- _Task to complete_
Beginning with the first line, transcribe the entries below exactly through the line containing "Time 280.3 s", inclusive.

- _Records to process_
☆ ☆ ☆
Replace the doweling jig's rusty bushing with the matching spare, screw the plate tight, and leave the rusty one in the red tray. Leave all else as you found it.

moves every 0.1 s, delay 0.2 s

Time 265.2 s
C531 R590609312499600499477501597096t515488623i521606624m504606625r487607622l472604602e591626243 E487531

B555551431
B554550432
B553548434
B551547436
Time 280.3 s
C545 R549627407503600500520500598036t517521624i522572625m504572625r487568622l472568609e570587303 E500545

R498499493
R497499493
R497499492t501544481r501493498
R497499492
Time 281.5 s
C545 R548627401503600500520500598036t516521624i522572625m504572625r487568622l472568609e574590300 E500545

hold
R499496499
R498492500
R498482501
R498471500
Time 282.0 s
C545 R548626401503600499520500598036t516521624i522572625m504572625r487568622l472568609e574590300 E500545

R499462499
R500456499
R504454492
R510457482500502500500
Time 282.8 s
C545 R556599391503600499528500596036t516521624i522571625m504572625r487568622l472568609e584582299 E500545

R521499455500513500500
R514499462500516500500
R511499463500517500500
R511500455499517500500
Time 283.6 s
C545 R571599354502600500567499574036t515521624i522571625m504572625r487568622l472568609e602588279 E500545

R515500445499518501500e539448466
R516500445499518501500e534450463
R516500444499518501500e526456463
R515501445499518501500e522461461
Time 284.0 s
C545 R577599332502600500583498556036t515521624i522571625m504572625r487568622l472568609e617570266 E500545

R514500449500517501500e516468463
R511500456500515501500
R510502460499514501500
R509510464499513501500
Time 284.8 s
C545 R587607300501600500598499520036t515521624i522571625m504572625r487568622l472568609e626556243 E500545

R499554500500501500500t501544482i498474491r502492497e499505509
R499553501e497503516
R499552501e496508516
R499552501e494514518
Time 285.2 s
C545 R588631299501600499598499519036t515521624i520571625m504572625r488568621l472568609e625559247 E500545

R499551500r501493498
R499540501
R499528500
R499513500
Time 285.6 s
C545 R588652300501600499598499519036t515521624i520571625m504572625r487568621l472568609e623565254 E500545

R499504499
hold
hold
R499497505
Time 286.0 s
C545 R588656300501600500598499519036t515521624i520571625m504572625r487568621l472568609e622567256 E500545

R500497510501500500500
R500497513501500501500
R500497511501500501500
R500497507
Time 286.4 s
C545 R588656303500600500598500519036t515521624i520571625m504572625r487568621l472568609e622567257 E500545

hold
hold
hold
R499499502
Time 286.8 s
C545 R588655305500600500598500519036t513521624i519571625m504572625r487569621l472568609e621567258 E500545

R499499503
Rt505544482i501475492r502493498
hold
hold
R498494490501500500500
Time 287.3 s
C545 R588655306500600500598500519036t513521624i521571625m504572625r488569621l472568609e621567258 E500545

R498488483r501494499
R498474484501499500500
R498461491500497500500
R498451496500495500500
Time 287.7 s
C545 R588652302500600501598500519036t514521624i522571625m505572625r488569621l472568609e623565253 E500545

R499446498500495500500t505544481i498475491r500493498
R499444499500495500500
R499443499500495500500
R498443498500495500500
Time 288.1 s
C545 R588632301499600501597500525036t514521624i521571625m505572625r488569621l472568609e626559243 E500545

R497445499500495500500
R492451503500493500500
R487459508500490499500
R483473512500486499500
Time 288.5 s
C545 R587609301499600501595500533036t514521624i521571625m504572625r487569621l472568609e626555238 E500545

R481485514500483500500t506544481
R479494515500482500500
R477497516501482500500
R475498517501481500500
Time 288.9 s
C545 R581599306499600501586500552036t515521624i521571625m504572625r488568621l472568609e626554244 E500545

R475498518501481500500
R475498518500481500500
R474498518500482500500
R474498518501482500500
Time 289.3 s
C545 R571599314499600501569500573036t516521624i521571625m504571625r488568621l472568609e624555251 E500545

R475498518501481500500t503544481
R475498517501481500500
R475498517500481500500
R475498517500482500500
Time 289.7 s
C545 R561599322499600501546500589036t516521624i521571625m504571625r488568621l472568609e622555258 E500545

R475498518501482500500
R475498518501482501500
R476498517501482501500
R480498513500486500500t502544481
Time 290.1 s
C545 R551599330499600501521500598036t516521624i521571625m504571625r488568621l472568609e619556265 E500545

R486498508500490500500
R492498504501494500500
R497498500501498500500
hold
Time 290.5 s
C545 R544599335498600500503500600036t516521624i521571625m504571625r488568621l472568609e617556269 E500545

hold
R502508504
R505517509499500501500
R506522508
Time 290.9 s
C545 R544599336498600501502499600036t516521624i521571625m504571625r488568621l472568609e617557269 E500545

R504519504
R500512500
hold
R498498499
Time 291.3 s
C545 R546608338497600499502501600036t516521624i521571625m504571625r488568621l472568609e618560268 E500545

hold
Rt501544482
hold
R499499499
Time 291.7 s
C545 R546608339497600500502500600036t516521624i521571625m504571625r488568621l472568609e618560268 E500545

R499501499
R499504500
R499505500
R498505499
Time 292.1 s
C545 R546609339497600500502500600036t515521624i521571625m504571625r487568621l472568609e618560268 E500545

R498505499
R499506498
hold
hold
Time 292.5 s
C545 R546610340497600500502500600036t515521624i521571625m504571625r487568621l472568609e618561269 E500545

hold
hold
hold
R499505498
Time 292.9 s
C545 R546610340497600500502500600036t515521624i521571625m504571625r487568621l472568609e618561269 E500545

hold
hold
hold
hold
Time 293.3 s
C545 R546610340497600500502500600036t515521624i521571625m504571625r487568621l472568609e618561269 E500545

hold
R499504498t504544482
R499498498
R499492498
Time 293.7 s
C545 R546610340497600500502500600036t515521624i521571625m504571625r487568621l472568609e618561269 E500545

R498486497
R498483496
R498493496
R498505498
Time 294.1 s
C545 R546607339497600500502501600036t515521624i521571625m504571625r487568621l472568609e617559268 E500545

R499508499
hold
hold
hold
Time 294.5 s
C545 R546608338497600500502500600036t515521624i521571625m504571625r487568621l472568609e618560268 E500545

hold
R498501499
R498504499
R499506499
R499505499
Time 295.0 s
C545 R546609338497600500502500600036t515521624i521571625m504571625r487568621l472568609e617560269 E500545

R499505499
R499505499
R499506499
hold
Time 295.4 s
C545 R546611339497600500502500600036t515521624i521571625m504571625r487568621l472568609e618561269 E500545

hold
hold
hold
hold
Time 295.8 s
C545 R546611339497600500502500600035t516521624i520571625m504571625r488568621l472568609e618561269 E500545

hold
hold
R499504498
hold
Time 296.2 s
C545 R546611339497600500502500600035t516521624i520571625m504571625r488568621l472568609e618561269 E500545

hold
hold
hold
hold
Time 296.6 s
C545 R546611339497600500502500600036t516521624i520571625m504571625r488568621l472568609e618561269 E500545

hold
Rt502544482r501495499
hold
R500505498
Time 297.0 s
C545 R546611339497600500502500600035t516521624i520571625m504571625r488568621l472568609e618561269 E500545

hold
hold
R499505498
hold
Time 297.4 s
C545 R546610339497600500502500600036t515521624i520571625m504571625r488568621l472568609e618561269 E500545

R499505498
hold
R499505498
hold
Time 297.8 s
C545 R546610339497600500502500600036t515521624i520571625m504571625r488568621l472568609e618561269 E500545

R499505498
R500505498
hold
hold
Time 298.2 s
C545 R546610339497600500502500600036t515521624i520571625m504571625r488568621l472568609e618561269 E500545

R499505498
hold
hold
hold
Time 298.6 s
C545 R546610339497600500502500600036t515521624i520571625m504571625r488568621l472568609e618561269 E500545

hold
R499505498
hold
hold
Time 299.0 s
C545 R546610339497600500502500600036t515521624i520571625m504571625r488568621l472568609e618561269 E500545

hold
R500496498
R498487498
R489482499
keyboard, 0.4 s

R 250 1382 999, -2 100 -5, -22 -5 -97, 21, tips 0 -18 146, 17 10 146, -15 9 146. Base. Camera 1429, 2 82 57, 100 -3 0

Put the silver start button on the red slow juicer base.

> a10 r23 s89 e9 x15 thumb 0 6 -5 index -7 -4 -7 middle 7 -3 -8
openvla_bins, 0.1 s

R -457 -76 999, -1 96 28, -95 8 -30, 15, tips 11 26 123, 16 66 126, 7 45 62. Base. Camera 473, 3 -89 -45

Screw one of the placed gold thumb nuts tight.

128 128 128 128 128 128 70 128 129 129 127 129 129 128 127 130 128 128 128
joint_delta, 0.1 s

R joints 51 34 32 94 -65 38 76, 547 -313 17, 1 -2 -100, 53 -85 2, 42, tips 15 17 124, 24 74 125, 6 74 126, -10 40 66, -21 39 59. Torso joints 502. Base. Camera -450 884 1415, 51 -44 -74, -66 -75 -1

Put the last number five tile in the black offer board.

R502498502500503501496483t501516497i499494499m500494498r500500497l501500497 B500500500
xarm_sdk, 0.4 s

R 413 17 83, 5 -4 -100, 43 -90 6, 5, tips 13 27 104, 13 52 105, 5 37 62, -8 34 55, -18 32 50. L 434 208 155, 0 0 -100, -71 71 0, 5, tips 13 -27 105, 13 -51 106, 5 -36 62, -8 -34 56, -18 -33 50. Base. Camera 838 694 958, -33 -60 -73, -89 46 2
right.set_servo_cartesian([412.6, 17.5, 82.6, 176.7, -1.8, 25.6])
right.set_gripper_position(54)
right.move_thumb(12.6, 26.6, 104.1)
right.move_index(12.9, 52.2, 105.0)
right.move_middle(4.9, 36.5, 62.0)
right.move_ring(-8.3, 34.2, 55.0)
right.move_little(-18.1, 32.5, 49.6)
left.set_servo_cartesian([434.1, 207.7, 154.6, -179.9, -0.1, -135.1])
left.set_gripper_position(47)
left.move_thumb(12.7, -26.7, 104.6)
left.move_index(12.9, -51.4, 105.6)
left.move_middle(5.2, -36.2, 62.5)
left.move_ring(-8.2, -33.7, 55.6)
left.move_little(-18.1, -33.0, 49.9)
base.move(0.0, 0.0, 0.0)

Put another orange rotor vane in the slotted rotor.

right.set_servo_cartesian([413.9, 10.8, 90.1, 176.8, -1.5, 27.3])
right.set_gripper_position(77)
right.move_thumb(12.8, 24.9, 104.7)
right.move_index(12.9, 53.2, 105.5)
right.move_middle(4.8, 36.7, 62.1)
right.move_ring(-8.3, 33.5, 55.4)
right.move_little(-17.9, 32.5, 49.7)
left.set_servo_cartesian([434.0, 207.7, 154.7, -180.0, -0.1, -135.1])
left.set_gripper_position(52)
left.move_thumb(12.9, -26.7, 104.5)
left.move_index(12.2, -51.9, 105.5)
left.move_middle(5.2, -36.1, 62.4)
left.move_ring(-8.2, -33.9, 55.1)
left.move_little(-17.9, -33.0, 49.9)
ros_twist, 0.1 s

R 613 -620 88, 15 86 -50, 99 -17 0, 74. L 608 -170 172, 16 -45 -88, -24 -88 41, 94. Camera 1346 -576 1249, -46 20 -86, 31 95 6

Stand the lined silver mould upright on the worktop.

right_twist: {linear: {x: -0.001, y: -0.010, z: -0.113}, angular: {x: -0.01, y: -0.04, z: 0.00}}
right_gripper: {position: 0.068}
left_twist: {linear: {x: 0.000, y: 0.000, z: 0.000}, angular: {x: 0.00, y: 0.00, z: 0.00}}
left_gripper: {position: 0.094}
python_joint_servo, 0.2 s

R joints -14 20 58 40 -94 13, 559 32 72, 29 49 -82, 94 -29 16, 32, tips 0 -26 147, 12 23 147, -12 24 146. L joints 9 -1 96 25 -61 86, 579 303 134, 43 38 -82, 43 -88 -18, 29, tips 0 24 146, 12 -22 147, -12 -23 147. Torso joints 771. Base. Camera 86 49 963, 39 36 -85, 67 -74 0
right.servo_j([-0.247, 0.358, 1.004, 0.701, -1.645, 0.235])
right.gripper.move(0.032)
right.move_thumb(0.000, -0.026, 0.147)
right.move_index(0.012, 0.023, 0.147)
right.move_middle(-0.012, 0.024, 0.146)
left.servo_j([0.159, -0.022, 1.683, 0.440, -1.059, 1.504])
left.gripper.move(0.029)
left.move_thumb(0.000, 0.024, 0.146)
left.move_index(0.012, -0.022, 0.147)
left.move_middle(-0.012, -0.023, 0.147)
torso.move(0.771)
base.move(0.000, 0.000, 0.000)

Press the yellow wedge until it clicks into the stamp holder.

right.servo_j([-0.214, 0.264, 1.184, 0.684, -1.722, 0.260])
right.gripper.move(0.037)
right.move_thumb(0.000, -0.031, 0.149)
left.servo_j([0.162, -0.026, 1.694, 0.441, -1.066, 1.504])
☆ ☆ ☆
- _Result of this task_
Replace the doweling jig's rusty bushing with the matching spare, screw the plate tight, and leave the rusty one in the red tray. Leave all else as you found it.

moves every 0.1 s, delay 0.2 s

Time 265.2 s
C531 R590609312499600499477501597096t515488623i521606624m504606625r487607622l472604602e591626243 E487531

B555551431
B554550432
B553548434
B551547436
Time 280.3 s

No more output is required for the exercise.